Having been out of town all last week, I felt as if I needed some updates getting back to the East Coast. Joanie McDonell, who lives just up the beach from me, has been a faithful correspondent since I wrote in mid-spring about how it had been ages since I saw any toads or snakes around.
I might not be looking hard enough, because Joanie has now emailed several times about reptiles and amphibians, most recently of a “little fellow” toad under her desk and bullfrogs croaking at the end of Bendigo Road. Earlier, she wrote that a two-foot-plus-long rat snake had visited last summer.

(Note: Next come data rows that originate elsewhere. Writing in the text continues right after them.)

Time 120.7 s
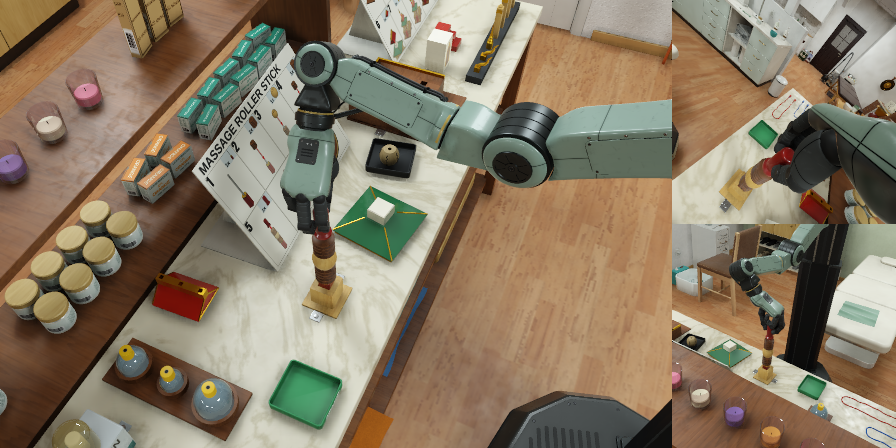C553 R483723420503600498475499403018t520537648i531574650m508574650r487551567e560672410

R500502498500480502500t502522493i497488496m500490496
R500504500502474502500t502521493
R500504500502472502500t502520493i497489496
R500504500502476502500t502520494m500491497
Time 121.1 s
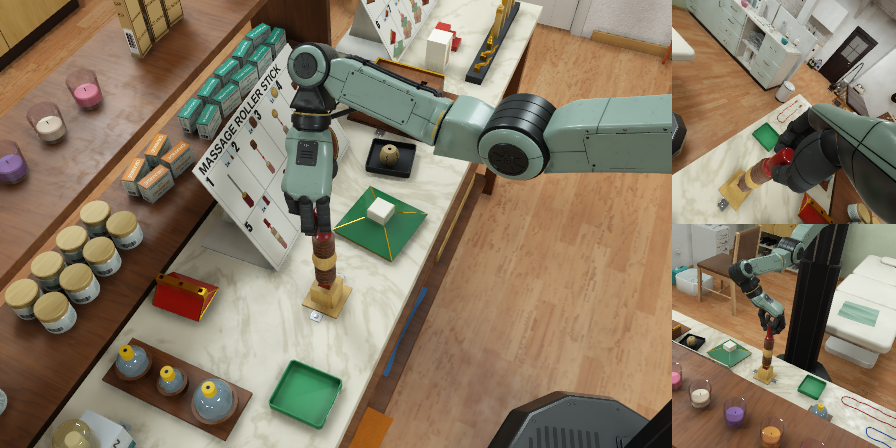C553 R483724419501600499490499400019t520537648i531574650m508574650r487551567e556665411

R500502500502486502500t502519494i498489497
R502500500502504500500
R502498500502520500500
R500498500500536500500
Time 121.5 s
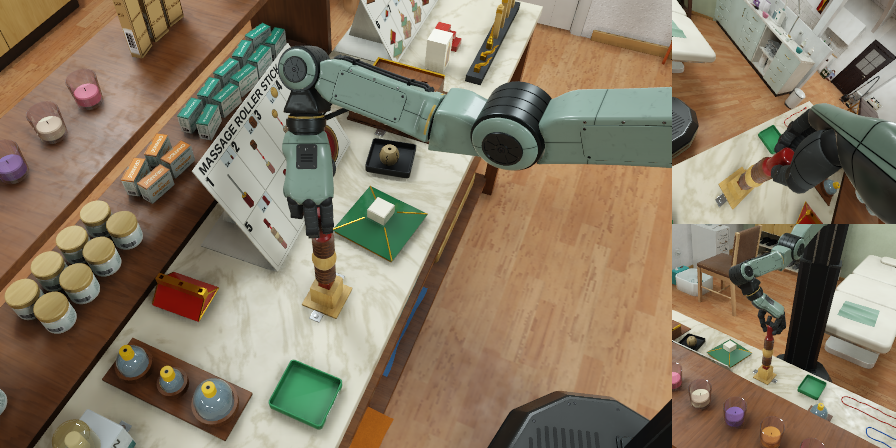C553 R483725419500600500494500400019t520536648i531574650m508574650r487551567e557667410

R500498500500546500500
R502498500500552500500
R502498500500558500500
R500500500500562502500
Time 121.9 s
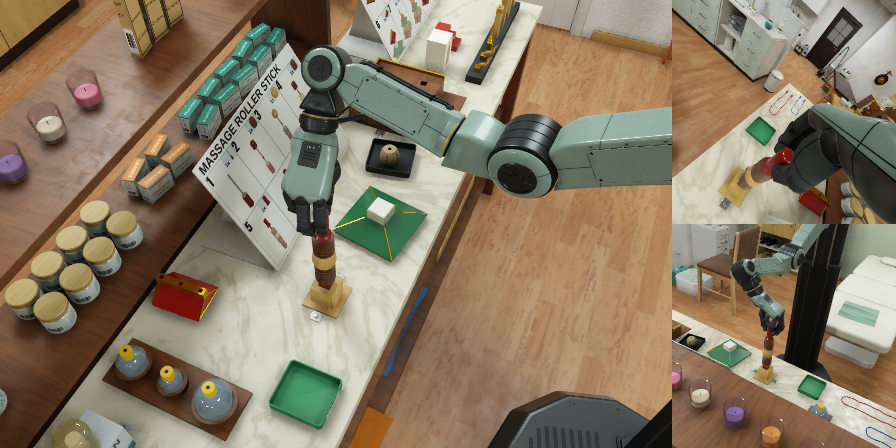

Our very wet spring surely has benefited the toads, which lay their eggs in fresh water; the ponds and swamps here are full to brimming. Whether we have more Fowler’s or American toads around, I am not sure. They can most easily be told apart by their calls (the Fowler’s is like a sheep’s bleating). In the nighttime cacophony, it can be difficult for me to distinguish among all the buzzes, cheeps, and whirs coming from the brush.
Meanwhile, Spring Close Farms, which I accused last week of repacking store-bought strawberries from afar as local, fought back while I was away. I learned of its witty reply in a text message from Christine Sampson, a Star reporter who stopped to get a photo of a sign on Pantigo Road taking me to task. “Yes David. They are!” it read.
The sign remained for a while, then was changed to message about a special on pies. The jam I made with the suspect strawberries turned out well enough.